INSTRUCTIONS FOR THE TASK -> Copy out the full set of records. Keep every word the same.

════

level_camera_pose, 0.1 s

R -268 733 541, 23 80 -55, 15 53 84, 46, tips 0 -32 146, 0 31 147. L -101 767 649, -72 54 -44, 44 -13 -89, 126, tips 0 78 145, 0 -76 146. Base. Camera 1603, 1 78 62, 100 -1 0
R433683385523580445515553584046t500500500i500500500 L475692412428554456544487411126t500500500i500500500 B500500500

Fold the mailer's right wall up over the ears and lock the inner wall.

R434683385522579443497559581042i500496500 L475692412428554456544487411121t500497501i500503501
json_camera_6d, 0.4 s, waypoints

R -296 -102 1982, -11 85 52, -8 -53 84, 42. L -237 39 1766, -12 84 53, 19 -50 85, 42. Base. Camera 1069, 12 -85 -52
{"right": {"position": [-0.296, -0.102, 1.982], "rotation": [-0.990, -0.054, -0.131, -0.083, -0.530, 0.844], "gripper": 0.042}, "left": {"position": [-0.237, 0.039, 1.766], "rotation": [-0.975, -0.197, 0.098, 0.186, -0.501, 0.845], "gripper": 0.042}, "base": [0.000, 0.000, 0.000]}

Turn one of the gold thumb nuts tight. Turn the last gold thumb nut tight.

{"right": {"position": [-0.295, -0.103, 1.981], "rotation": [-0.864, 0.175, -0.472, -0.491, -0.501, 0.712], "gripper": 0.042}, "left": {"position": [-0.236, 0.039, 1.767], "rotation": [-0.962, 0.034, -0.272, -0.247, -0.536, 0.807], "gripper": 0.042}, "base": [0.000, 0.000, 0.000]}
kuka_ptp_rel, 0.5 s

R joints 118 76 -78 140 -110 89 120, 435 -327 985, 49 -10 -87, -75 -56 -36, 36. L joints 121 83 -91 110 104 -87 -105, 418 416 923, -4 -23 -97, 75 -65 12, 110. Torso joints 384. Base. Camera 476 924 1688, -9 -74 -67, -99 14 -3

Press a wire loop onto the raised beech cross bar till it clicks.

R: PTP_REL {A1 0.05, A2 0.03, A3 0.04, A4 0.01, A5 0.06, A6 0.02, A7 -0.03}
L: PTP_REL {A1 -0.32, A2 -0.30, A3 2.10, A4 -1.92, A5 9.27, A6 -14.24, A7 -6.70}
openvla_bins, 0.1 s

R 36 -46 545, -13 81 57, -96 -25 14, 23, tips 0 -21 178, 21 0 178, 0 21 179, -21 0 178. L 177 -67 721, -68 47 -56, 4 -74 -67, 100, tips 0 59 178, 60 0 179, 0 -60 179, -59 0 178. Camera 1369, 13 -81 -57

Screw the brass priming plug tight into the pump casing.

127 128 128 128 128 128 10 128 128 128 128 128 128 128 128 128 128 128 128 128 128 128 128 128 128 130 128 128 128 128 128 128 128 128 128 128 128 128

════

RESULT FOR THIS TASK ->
level_camera_pose, 0.1 s

R -268 733 541, 23 80 -55, 15 53 84, 46, tips 0 -32 146, 0 31 147. L -101 767 649, -72 54 -44, 44 -13 -89, 126, tips 0 78 145, 0 -76 146. Base. Camera 1603, 1 78 62, 100 -1 0
R433683385523580445515553584046t500500500i500500500 L475692412428554456544487411126t500500500i500500500 B500500500

Fold the mailer's right wall up over the ears and lock the inner wall.

R434683385522579443497559581042i500496500 L475692412428554456544487411121t500497501i500503501
json_camera_6d, 0.4 s, waypoints

R -296 -102 1982, -11 85 52, -8 -53 84, 42. L -237 39 1766, -12 84 53, 19 -50 85, 42. Base. Camera 1069, 12 -85 -52
{"right": {"position": [-0.296, -0.102, 1.982], "rotation": [-0.990, -0.054, -0.131, -0.083, -0.530, 0.844], "gripper": 0.042}, "left": {"position": [-0.237, 0.039, 1.766], "rotation": [-0.975, -0.197, 0.098, 0.186, -0.501, 0.845], "gripper": 0.042}, "base": [0.000, 0.000, 0.000]}

Turn one of the gold thumb nuts tight. Turn the last gold thumb nut tight.

{"right": {"position": [-0.295, -0.103, 1.981], "rotation": [-0.864, 0.175, -0.472, -0.491, -0.501, 0.712], "gripper": 0.042}, "left": {"position": [-0.236, 0.039, 1.767], "rotation": [-0.962, 0.034, -0.272, -0.247, -0.536, 0.807], "gripper": 0.042}, "base": [0.000, 0.000, 0.000]}
kuka_ptp_rel, 0.5 s

R joints 118 76 -78 140 -110 89 120, 435 -327 985, 49 -10 -87, -75 -56 -36, 36. L joints 121 83 -91 110 104 -87 -105, 418 416 923, -4 -23 -97, 75 -65 12, 110. Torso joints 384. Base. Camera 476 924 1688, -9 -74 -67, -99 14 -3

Press a wire loop onto the raised beech cross bar till it clicks.

R: PTP_REL {A1 0.05, A2 0.03, A3 0.04, A4 0.01, A5 0.06, A6 0.02, A7 -0.03}
L: PTP_REL {A1 -0.32, A2 -0.30, A3 2.10, A4 -1.92, A5 9.27, A6 -14.24, A7 -6.70}
openvla_bins, 0.1 s

R 36 -46 545, -13 81 57, -96 -25 14, 23, tips 0 -21 178, 21 0 178, 0 21 179, -21 0 178. L 177 -67 721, -68 47 -56, 4 -74 -67, 100, tips 0 59 178, 60 0 179, 0 -60 179, -59 0 178. Camera 1369, 13 -81 -57

Screw the brass priming plug tight into the pump casing.

127 128 128 128 128 128 10 128 128 128 128 128 128 128 128 128 128 128 128 128 128 128 128 128 128 130 128 128 128 128 128 128 128 128 128 128 128 128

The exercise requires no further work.